В действительности Филипп был образованным и начитанным горожанином, единственное, в чем его можно обвинить, так это в том, что он занял пост, не имея никакого представления об управлении государством и об использовании власти. Однако он был достаточно умен для того, чтобы понять, что успешная экономическая политика является залогом спокойствия монархии и столицы. Регент завершил все войны, начатые Людовиком XIV и опустошавшие до дна казну страны, открыл тюрьмы, освободил галерных рабов и целенаправленно боролся с феодальными пережитками, сохранившимися в Париже и по всей Франции.
Филипп был оптимистом и наивно верил в прогресс. Этим отчасти объясняется приглашение на пост советника по делам Королевского банка Франции шотландца Джона Лоу. Лоу считался передовым финансовым мыслителем, и регент охотно взялся выполнять первую его рекомендацию: создать в Париже «Общий банк», в котором государство будет основным держателем акций. Первый успех нового финансового института вдохновил короля и придворных расширить операции банка на новоприобретенную Луизиану (город Новый Орлеан даже был назван в честь Филиппа). Парижане выстраивались в очереди, желая вложить деньги в предприятие, казавшееся верным способом легко разбогатеть.
Пузырь лопнул быстрее, чем кто-либо мог предположить. Разорялись семьи, по городу прокатилась волна самоубийств и самосудов. Возмущенные буржуа, потерявшие свои сбережения в финансовой пирамиде, в ярости жгли на улицах бумажные деньги и акции предприятия. Хитрюга-юрист из Эдинбурга Джон Лоу стал для парижан «проклятым англичанином». Он поспешно покинул город, едва избежав расправы. Правительство регента не смогло оправиться после такого фиаско. Народ мстительно болтал, что когда Филипп умер, его любимый датский дог вскочил на постель и жадно сожрал сердце мертвого. Посетители таверн и кофеен Парижа считали это занимательным фактом и достойным концом «разнузданного глупца, обанкротившего город».

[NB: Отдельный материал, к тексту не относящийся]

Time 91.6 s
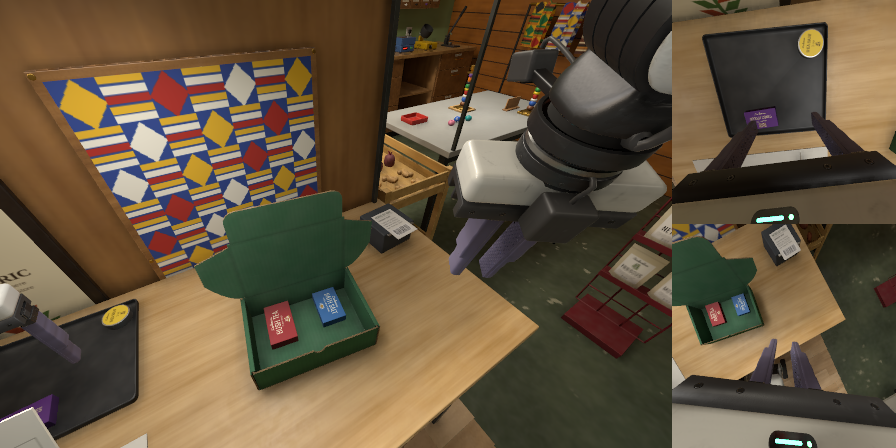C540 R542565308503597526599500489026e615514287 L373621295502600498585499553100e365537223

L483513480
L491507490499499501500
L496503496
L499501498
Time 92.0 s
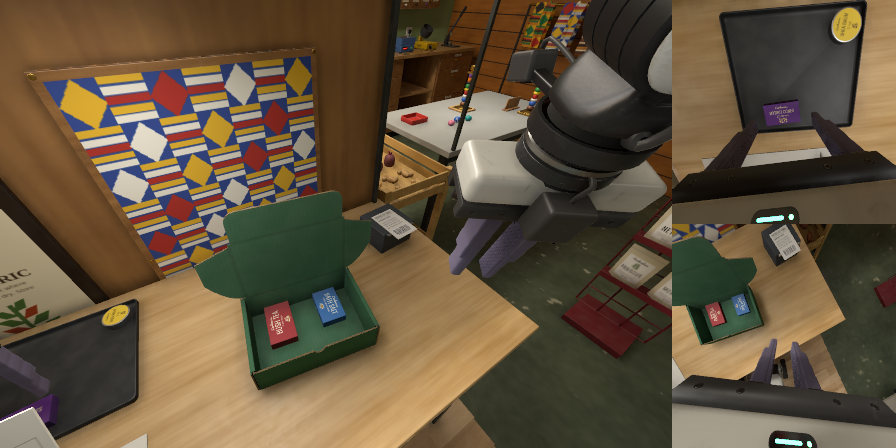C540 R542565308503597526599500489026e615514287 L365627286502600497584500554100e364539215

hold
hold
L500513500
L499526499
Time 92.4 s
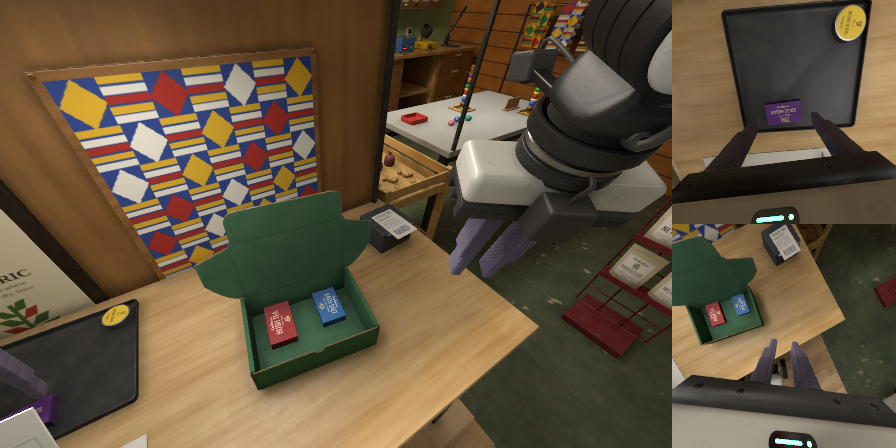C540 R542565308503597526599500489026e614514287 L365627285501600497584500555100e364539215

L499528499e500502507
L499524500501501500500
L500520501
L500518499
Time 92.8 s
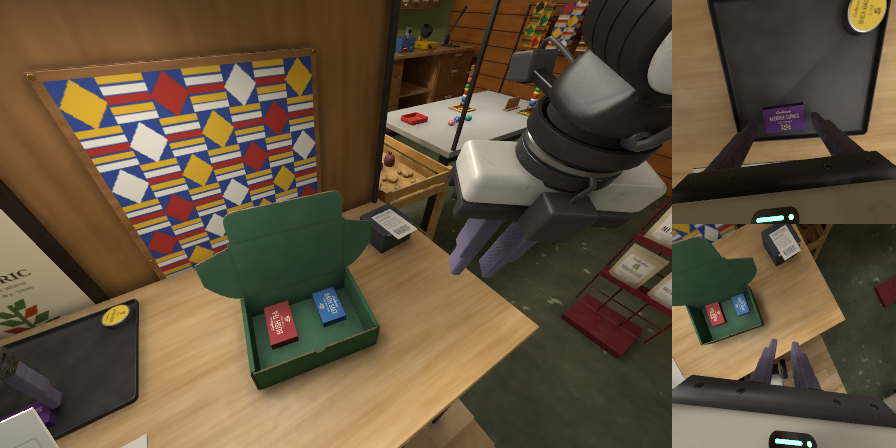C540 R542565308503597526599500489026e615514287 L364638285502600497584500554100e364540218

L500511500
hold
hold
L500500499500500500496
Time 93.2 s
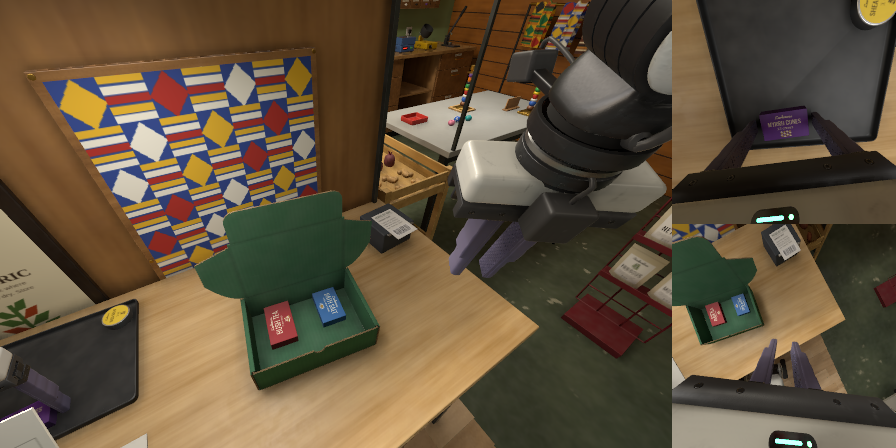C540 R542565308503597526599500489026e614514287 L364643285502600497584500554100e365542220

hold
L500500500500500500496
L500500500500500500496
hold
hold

Людовик XV, принявший власть после Филиппа, никак не способствовал популярности короны. Он был холоден и мрачен, не интересовался ни народом, ни книгами, ни политикой. Его страстью были сексуальные забавы. После смерти главного королевского советника кардинала Флери в 1742 году монархом управляли любовницы и похоть. Несмотря на все усилия Филиппа, монархия оставалась далекой от народа и столицы. Раскол между королем и его подданными в последующие годы расширялся и углублялся.

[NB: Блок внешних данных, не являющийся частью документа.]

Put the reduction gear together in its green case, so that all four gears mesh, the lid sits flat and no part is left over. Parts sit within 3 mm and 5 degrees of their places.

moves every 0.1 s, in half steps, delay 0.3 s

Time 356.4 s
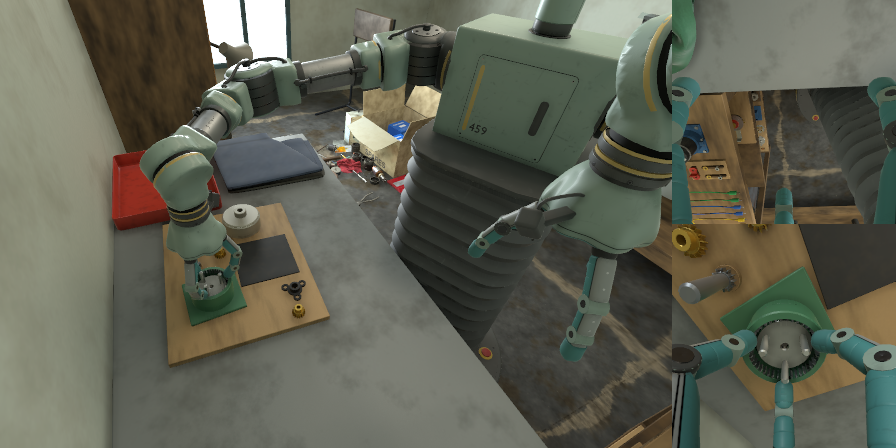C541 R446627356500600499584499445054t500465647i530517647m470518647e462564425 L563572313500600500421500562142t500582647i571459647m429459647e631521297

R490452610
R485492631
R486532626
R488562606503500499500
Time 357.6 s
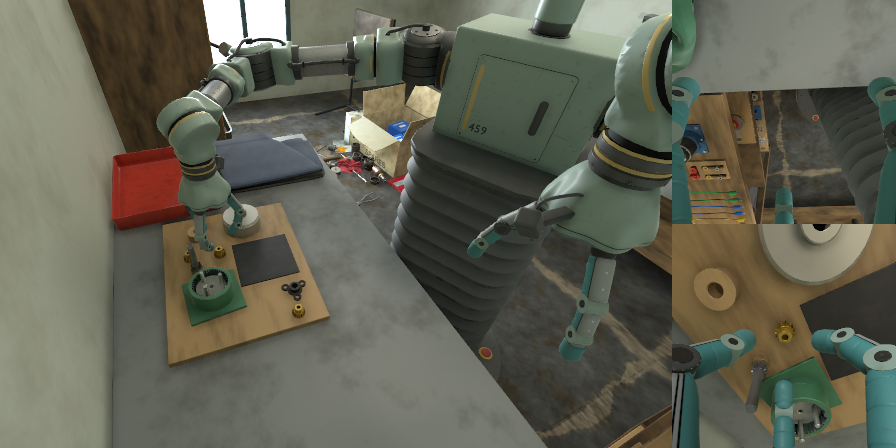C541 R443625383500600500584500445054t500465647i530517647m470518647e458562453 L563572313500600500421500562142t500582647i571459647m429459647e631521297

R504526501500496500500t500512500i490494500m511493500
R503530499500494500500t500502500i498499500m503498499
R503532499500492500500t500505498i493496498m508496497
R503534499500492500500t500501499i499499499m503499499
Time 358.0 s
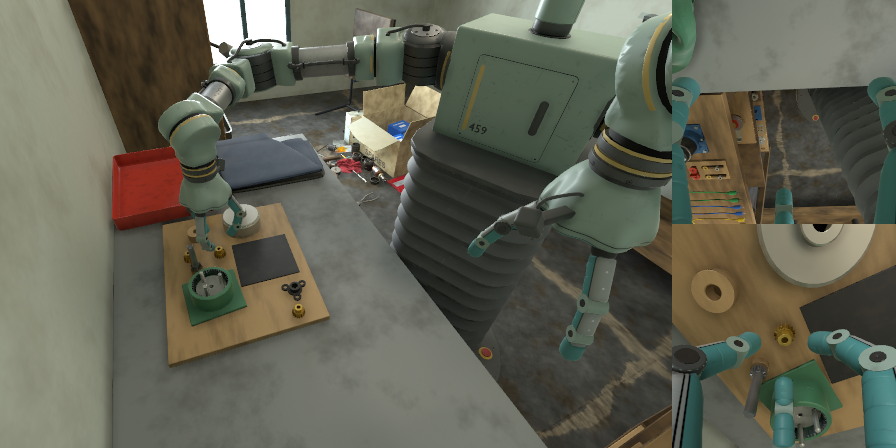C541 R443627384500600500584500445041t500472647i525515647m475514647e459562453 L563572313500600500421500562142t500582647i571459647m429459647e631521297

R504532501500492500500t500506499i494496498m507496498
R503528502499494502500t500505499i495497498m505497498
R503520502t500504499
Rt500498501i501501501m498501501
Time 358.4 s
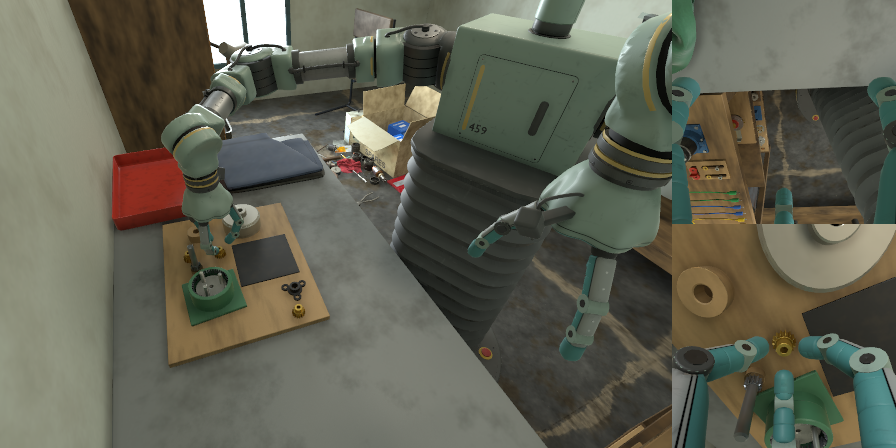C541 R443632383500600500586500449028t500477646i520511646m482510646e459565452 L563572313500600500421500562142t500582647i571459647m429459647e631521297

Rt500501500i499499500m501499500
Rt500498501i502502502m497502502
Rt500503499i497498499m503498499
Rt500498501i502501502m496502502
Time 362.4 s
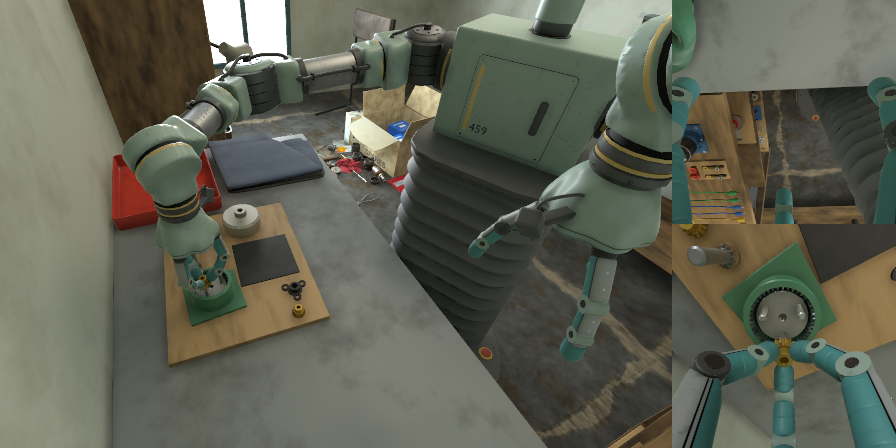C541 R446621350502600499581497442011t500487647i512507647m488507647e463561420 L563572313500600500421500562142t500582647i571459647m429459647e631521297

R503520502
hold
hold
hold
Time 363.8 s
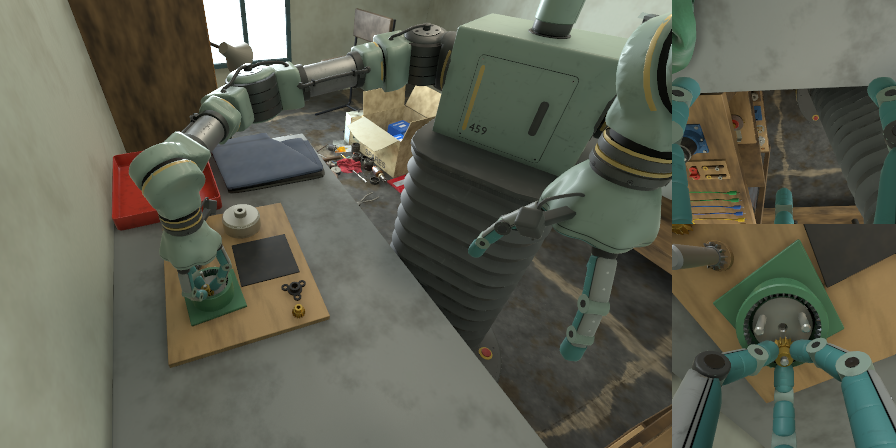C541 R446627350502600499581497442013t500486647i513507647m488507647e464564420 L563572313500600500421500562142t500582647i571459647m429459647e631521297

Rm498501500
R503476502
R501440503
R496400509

Размах афер в большой политике тех лет сопоставим разве что с невероятной страстью улиц Парижа к азартным играм. Полиция закрывала глаза на популярные среди аристократов и прочих игры: «jeux de société», «de qualité». Чего нельзя было терпеть, так это явно опасных для общества незаконных игровых столов, заполонивших столицу в самом начале столетия и просуществовавших до эпохи Наполеона. Самыми опасными местами игр были задворки Марэ — так называемый «L’Enfer», или «Ад». Здесь игра шла так жестко, что разорялись целые семьи, состояния, копившиеся веками, разбазаривались за день. Полицейские отчеты того времени свидетельствуют, что женщины определенного возраста («скорее всего, бывшие шлюхи», — отмечает автор документа, сержант полиции) «недостойно возбуждались» у столов и проигрывали больше даже, чем мужчины.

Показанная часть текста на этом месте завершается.